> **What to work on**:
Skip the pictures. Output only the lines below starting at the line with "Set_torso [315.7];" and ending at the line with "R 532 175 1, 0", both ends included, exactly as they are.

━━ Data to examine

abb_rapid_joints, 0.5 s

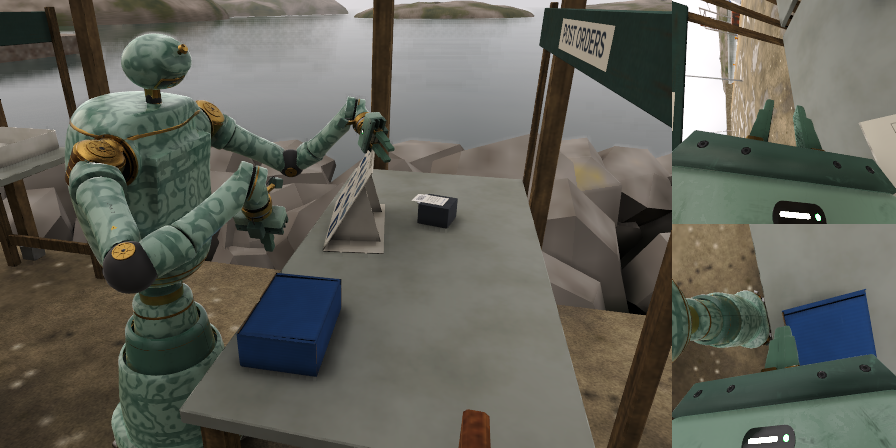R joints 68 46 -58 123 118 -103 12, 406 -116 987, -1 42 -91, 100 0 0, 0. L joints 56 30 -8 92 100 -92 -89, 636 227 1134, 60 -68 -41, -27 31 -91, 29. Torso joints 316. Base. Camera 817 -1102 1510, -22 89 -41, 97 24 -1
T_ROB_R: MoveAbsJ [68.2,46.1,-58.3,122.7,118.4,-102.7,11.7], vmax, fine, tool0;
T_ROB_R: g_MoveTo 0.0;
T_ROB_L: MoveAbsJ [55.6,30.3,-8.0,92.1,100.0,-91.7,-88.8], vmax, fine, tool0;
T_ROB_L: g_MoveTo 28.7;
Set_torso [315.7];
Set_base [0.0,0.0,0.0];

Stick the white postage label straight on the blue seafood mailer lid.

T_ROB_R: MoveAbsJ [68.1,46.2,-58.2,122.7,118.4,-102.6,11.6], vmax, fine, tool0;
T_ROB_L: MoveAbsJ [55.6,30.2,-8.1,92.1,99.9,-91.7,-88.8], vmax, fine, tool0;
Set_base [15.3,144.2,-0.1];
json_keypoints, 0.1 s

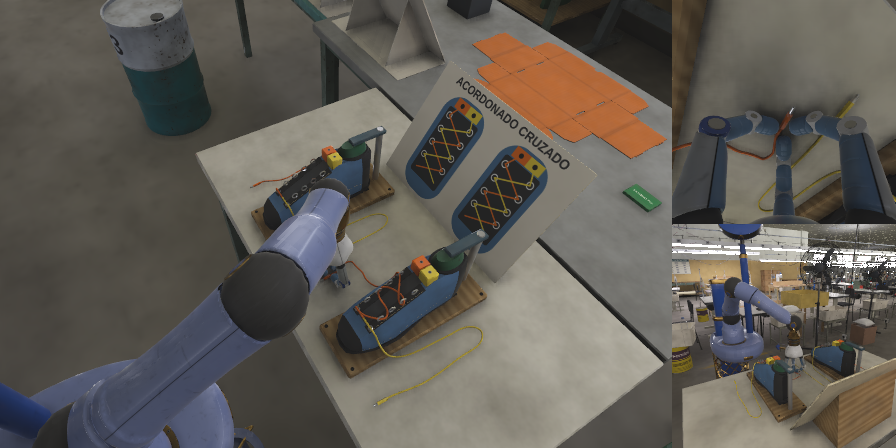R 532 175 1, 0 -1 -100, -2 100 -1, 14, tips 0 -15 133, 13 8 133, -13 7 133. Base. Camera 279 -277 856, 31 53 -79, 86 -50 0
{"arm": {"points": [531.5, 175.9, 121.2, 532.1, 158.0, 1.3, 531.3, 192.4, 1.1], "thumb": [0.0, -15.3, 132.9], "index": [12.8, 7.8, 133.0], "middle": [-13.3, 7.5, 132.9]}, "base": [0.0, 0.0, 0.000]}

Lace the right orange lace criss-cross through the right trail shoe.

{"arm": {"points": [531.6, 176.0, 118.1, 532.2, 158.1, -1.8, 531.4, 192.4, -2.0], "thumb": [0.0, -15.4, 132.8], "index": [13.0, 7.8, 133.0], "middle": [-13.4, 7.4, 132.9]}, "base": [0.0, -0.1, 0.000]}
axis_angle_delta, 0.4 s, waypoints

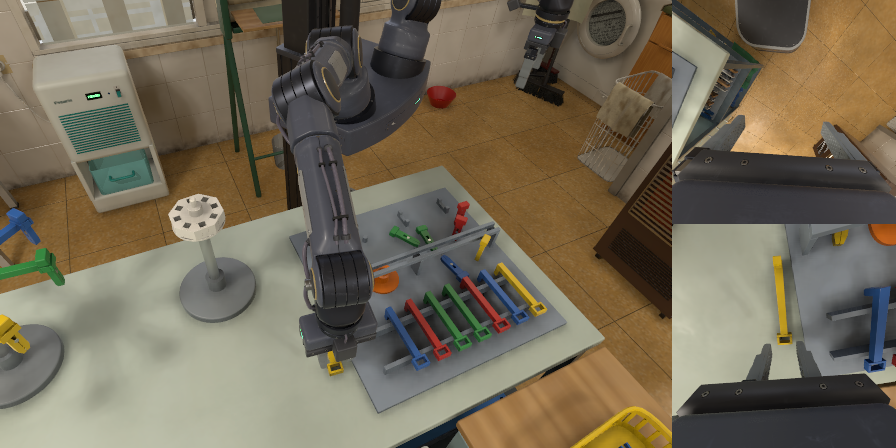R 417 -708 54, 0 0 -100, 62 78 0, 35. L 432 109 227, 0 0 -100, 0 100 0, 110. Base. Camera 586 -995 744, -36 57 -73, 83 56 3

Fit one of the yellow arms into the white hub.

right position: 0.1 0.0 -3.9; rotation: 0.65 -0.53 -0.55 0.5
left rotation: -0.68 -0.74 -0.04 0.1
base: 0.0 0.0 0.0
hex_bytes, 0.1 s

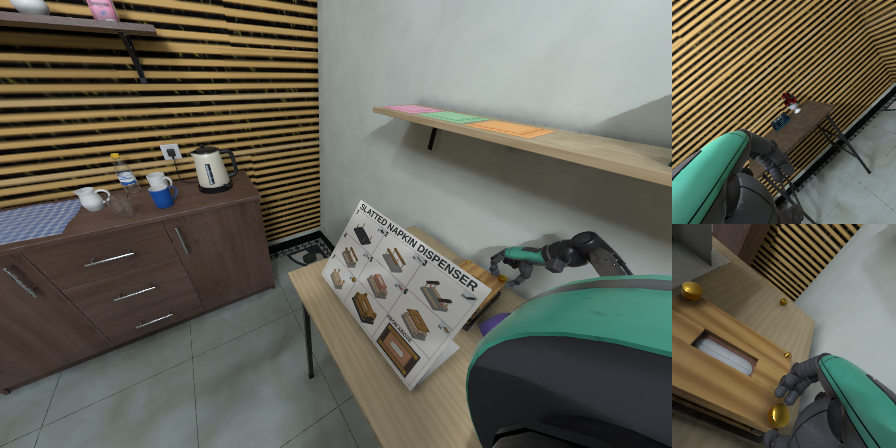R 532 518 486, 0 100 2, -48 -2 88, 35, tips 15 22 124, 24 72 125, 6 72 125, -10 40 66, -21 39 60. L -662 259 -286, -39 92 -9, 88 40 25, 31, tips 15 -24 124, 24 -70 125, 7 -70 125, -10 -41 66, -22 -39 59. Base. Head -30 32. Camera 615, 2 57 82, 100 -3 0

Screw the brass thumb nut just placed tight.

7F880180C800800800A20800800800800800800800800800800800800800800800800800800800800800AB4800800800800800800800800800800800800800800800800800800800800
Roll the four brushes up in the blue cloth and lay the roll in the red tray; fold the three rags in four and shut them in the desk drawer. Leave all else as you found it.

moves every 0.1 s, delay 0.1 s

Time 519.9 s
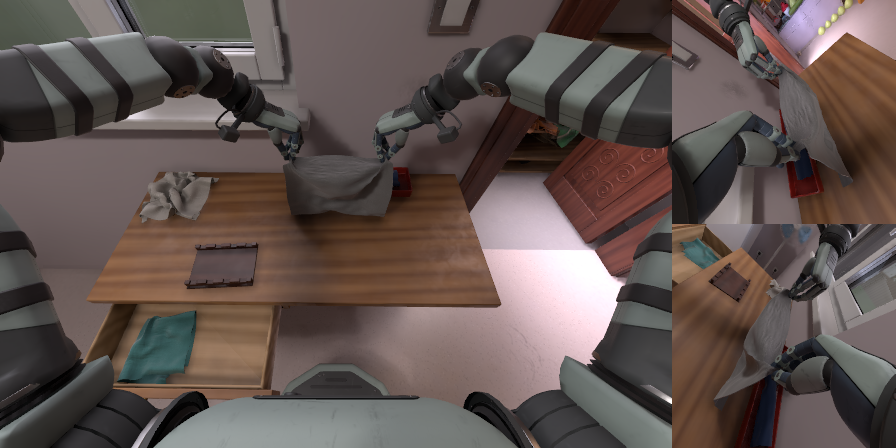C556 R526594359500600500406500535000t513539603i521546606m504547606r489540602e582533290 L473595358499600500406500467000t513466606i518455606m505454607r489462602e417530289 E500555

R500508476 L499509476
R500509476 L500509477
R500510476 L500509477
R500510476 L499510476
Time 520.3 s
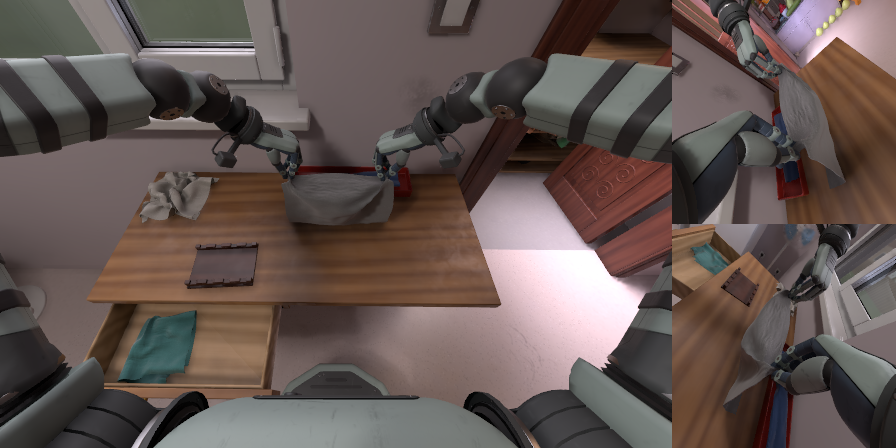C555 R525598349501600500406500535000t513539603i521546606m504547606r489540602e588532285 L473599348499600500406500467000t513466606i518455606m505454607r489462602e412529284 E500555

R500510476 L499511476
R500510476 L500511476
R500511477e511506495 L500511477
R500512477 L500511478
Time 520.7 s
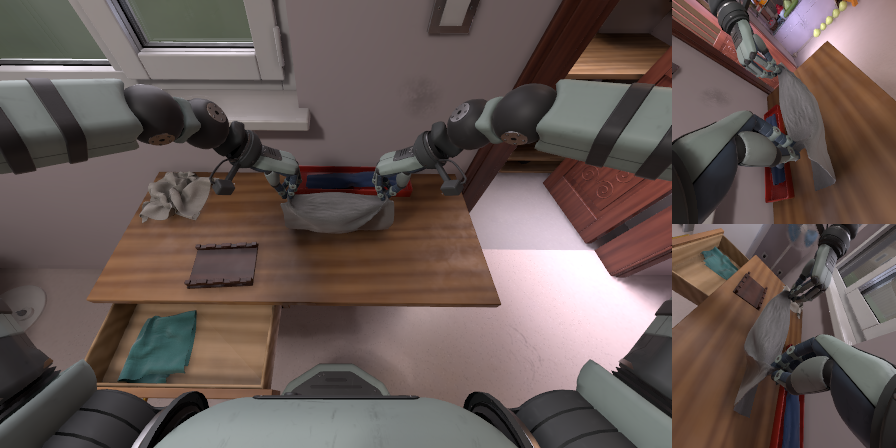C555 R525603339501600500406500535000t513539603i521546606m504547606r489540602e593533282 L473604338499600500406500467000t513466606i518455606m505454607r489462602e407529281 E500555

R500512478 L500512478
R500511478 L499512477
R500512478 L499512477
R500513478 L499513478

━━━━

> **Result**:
Set_torso [315.7];
Set_base [0.0,0.0,0.0];

Stick the white postage label straight on the blue seafood mailer lid.

T_ROB_R: MoveAbsJ [68.1,46.2,-58.2,122.7,118.4,-102.6,11.6], vmax, fine, tool0;
T_ROB_L: MoveAbsJ [55.6,30.2,-8.1,92.1,99.9,-91.7,-88.8], vmax, fine, tool0;
Set_base [15.3,144.2,-0.1];
json_keypoints, 0.1 s

R 532 175 1, 0 -1 -100, -2 100 -1, 14, tips 0 -15 133, 13 8 133, -13 7 133. Base. Camera 279 -277 856, 31 53 -79, 86 -50 0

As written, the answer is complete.